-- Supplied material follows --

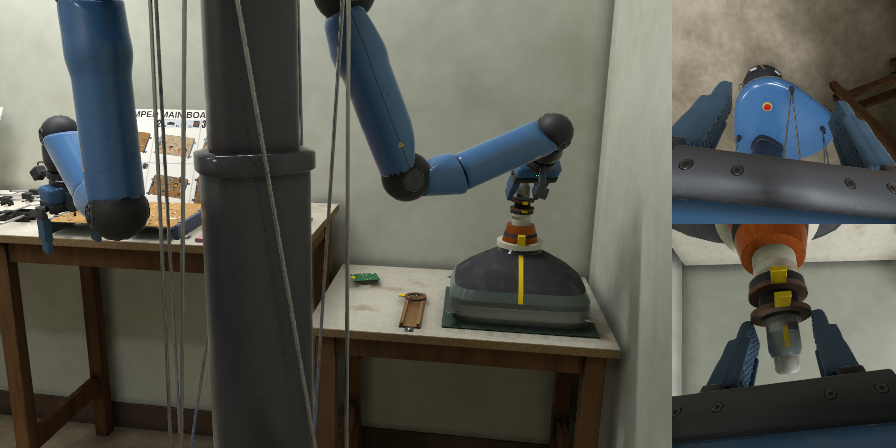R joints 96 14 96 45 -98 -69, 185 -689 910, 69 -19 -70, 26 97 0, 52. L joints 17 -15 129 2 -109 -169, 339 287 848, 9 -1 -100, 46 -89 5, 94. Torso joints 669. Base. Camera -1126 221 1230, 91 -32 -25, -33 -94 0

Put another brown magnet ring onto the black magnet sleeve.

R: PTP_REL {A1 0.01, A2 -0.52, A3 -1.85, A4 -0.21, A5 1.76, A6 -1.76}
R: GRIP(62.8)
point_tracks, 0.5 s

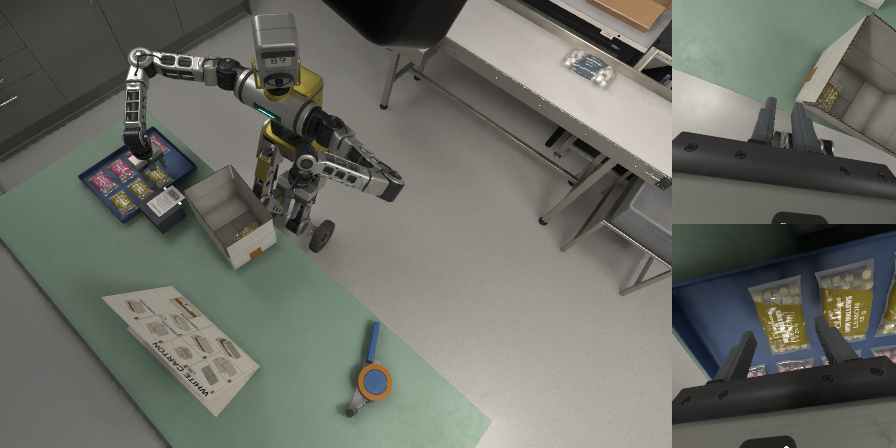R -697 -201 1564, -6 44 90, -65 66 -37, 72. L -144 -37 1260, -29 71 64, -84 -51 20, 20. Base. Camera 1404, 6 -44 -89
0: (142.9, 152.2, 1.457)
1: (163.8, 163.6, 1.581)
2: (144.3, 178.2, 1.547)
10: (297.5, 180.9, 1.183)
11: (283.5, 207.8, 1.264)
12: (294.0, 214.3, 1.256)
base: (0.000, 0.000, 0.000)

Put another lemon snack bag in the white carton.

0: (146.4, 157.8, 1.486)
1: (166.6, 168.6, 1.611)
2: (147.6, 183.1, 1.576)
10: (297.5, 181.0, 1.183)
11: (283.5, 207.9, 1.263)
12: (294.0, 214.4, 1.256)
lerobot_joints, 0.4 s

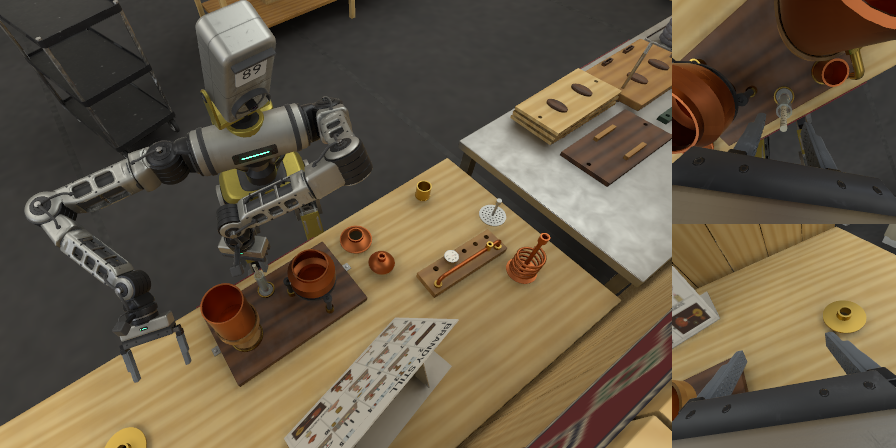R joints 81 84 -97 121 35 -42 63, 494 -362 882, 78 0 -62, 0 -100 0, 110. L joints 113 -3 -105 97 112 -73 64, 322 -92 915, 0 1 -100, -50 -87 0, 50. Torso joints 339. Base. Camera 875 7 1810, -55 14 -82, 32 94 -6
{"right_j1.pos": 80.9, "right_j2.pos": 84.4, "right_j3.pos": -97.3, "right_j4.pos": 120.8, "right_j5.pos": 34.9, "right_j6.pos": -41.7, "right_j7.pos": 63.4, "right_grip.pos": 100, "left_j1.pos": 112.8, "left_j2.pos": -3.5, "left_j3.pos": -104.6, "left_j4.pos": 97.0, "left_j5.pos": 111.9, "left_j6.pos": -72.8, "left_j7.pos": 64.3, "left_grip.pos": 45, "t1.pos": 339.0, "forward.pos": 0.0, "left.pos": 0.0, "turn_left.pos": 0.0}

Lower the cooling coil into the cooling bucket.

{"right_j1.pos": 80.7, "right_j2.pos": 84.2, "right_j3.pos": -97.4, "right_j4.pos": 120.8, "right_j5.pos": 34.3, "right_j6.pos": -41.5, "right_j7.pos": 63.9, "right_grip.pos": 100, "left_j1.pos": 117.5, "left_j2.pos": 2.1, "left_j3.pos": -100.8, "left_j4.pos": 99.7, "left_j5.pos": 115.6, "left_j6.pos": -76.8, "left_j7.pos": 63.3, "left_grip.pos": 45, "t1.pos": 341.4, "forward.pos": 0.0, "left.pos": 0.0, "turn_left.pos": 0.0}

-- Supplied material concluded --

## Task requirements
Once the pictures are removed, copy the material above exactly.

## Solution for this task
R joints 96 14 96 45 -98 -69, 185 -689 910, 69 -19 -70, 26 97 0, 52. L joints 17 -15 129 2 -109 -169, 339 287 848, 9 -1 -100, 46 -89 5, 94. Torso joints 669. Base. Camera -1126 221 1230, 91 -32 -25, -33 -94 0

Put another brown magnet ring onto the black magnet sleeve.

R: PTP_REL {A1 0.01, A2 -0.52, A3 -1.85, A4 -0.21, A5 1.76, A6 -1.76}
R: GRIP(62.8)
point_tracks, 0.5 s

R -697 -201 1564, -6 44 90, -65 66 -37, 72. L -144 -37 1260, -29 71 64, -84 -51 20, 20. Base. Camera 1404, 6 -44 -89
0: (142.9, 152.2, 1.457)
1: (163.8, 163.6, 1.581)
2: (144.3, 178.2, 1.547)
10: (297.5, 180.9, 1.183)
11: (283.5, 207.8, 1.264)
12: (294.0, 214.3, 1.256)
base: (0.000, 0.000, 0.000)

Put another lemon snack bag in the white carton.

0: (146.4, 157.8, 1.486)
1: (166.6, 168.6, 1.611)
2: (147.6, 183.1, 1.576)
10: (297.5, 181.0, 1.183)
11: (283.5, 207.9, 1.263)
12: (294.0, 214.4, 1.256)
lerobot_joints, 0.4 s

R joints 81 84 -97 121 35 -42 63, 494 -362 882, 78 0 -62, 0 -100 0, 110. L joints 113 -3 -105 97 112 -73 64, 322 -92 915, 0 1 -100, -50 -87 0, 50. Torso joints 339. Base. Camera 875 7 1810, -55 14 -82, 32 94 -6
{"right_j1.pos": 80.9, "right_j2.pos": 84.4, "right_j3.pos": -97.3, "right_j4.pos": 120.8, "right_j5.pos": 34.9, "right_j6.pos": -41.7, "right_j7.pos": 63.4, "right_grip.pos": 100, "left_j1.pos": 112.8, "left_j2.pos": -3.5, "left_j3.pos": -104.6, "left_j4.pos": 97.0, "left_j5.pos": 111.9, "left_j6.pos": -72.8, "left_j7.pos": 64.3, "left_grip.pos": 45, "t1.pos": 339.0, "forward.pos": 0.0, "left.pos": 0.0, "turn_left.pos": 0.0}

Lower the cooling coil into the cooling bucket.

{"right_j1.pos": 80.7, "right_j2.pos": 84.2, "right_j3.pos": -97.4, "right_j4.pos": 120.8, "right_j5.pos": 34.3, "right_j6.pos": -41.5, "right_j7.pos": 63.9, "right_grip.pos": 100, "left_j1.pos": 117.5, "left_j2.pos": 2.1, "left_j3.pos": -100.8, "left_j4.pos": 99.7, "left_j5.pos": 115.6, "left_j6.pos": -76.8, "left_j7.pos": 63.3, "left_grip.pos": 45, "t1.pos": 341.4, "forward.pos": 0.0, "left.pos": 0.0, "turn_left.pos": 0.0}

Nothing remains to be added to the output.